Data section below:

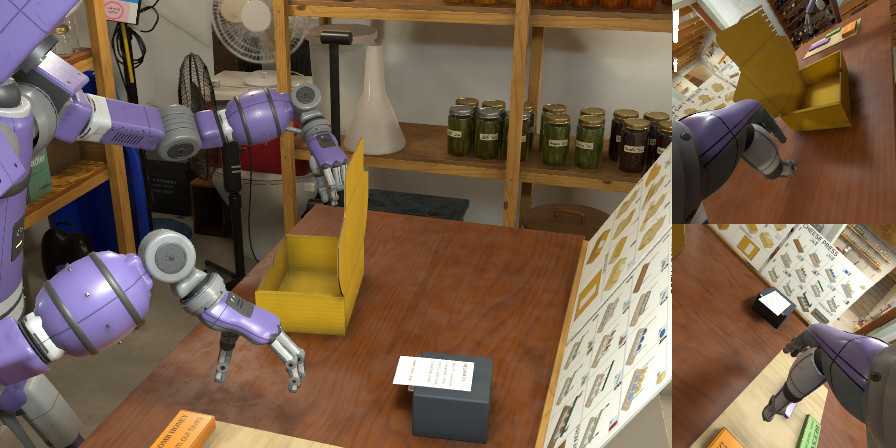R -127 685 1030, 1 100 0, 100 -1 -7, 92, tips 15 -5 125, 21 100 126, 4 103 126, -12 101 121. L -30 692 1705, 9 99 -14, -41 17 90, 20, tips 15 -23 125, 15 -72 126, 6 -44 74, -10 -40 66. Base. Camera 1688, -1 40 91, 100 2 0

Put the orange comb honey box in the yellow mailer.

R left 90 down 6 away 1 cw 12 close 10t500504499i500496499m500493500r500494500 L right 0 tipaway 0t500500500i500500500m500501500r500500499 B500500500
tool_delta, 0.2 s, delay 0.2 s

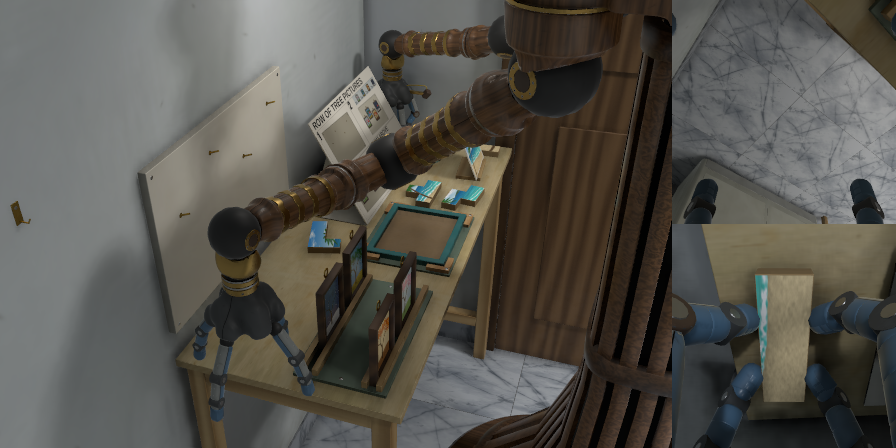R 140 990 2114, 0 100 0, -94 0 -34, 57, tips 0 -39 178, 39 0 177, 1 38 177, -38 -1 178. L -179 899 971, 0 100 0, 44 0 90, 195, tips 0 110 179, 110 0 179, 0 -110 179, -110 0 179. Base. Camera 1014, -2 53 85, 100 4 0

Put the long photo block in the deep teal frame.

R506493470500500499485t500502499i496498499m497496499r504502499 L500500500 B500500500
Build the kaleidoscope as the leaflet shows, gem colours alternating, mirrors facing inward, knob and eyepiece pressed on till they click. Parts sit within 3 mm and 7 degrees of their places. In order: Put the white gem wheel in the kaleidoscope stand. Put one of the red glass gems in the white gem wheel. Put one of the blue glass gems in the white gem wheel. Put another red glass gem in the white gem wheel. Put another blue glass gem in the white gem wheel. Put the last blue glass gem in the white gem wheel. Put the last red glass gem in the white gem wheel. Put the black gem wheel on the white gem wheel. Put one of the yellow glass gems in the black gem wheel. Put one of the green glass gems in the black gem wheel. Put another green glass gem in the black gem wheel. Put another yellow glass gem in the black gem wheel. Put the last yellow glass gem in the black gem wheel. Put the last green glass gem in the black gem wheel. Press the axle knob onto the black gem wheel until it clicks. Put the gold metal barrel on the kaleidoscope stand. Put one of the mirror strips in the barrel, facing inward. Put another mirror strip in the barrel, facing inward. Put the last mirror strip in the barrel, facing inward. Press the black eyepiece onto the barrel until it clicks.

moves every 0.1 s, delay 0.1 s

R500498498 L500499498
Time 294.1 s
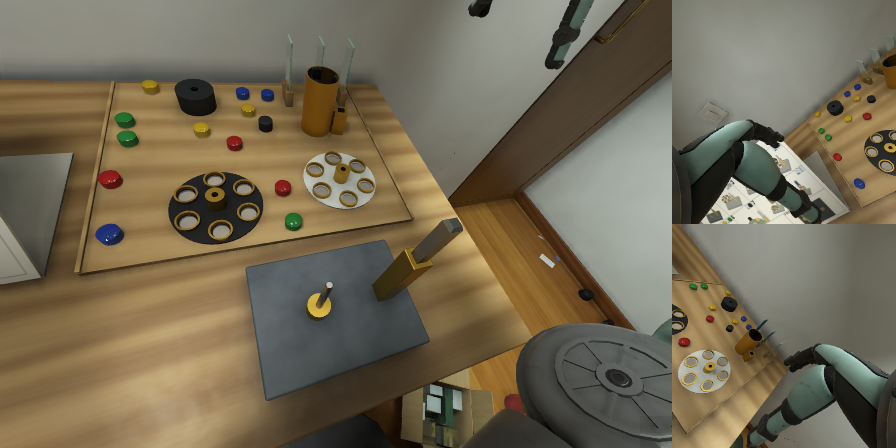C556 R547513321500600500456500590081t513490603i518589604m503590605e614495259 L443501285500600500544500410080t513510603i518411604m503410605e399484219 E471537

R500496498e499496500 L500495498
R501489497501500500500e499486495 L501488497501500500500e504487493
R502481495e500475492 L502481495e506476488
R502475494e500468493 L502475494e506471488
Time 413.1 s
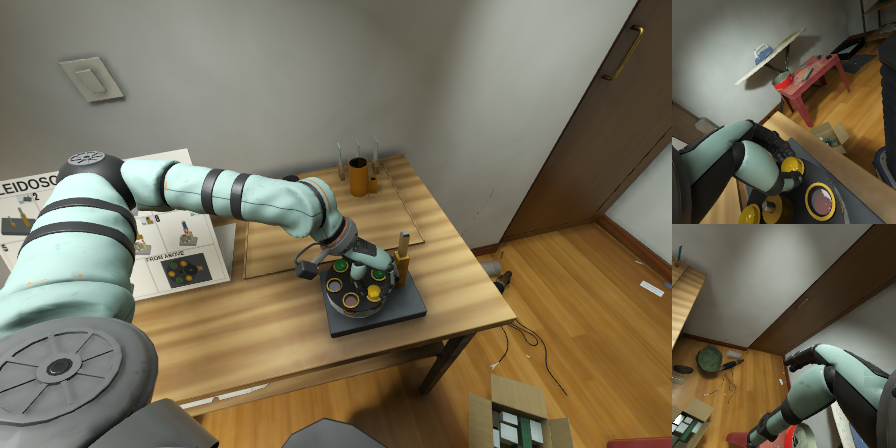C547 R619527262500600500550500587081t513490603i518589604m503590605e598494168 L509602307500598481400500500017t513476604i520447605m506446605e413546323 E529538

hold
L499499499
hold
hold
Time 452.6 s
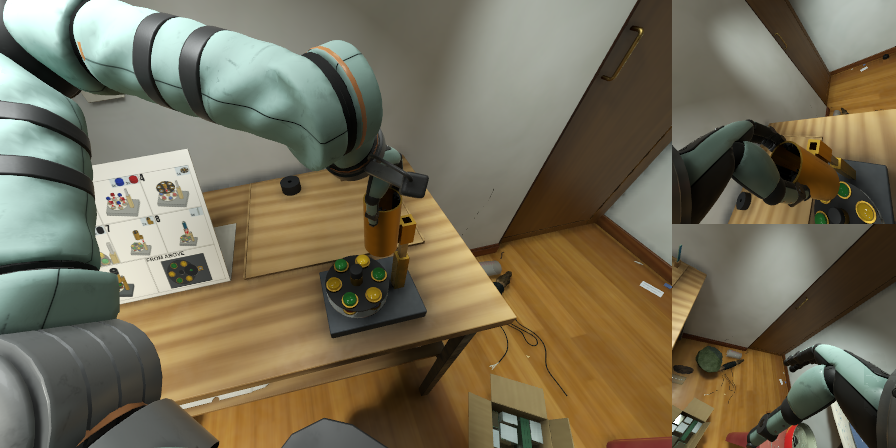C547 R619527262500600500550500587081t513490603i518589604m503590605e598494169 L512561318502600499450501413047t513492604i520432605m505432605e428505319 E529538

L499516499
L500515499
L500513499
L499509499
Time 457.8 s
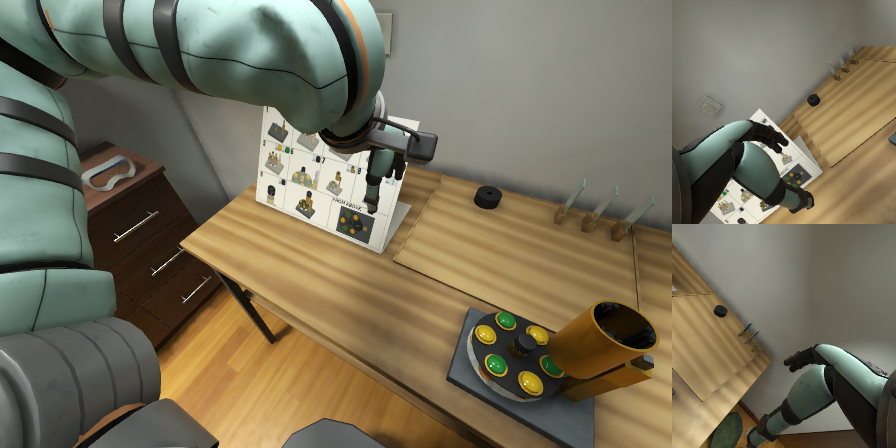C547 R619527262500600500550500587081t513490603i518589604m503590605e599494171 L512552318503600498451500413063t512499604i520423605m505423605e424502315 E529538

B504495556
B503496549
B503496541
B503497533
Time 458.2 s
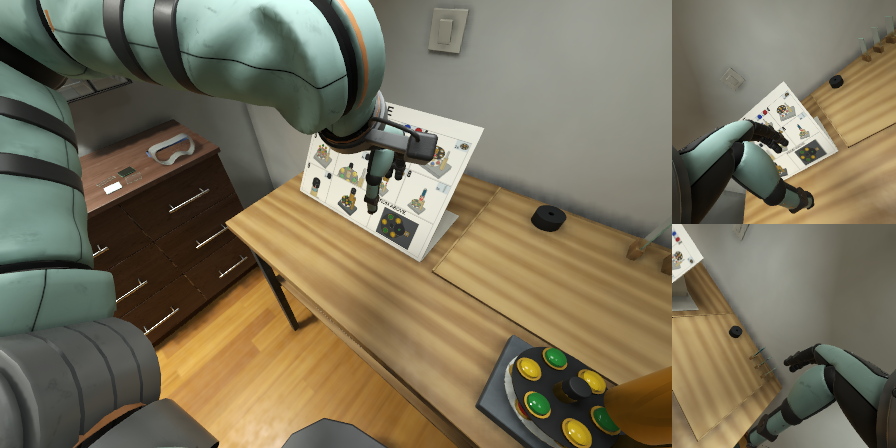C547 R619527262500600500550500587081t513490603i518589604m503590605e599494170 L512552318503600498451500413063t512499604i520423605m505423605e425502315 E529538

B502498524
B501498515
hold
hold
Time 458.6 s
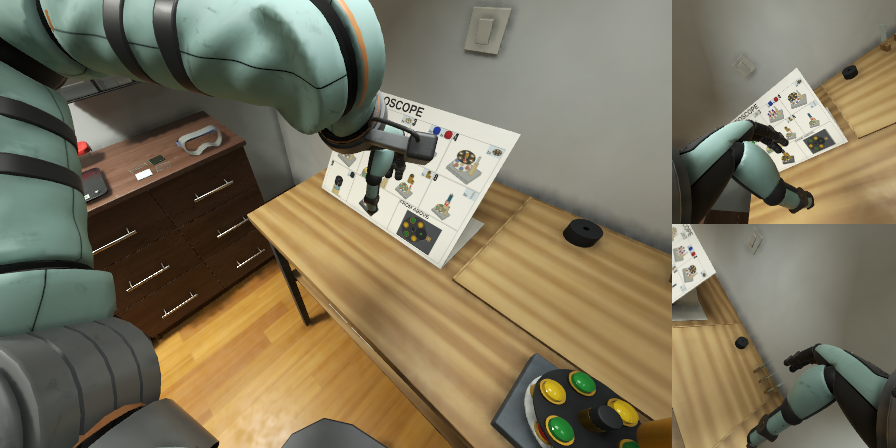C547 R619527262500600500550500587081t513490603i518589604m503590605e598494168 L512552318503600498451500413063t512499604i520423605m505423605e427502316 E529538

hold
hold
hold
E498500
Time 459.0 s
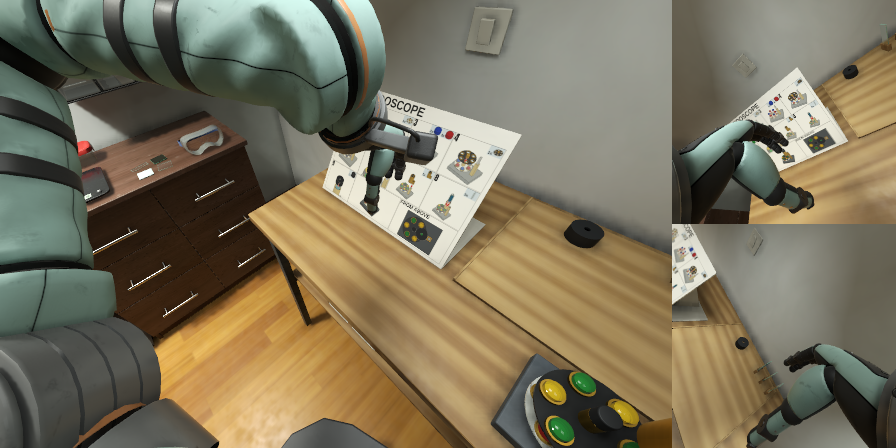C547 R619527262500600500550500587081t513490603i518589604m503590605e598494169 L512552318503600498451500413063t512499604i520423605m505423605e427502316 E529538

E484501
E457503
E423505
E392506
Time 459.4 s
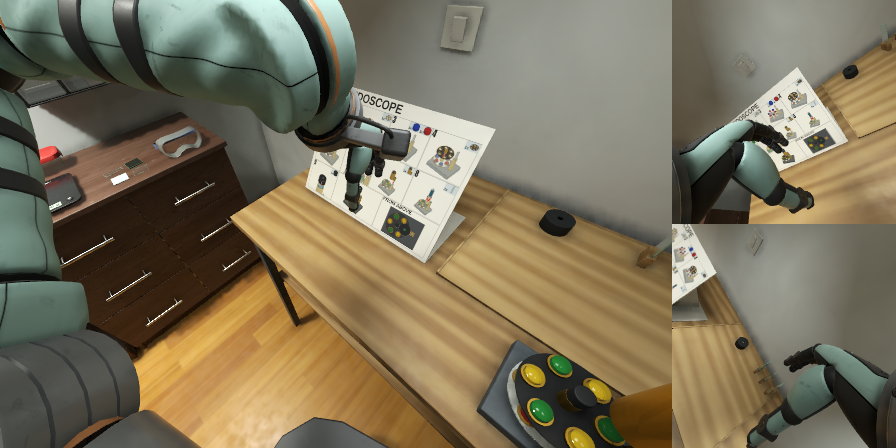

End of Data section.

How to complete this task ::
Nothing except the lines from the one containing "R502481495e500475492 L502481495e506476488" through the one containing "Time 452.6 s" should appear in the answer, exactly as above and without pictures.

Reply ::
R502481495e500475492 L502481495e506476488
R502475494e500468493 L502475494e506471488
Time 413.1 s
C547 R619527262500600500550500587081t513490603i518589604m503590605e598494168 L509602307500598481400500500017t513476604i520447605m506446605e413546323 E529538

hold
L499499499
hold
hold
Time 452.6 s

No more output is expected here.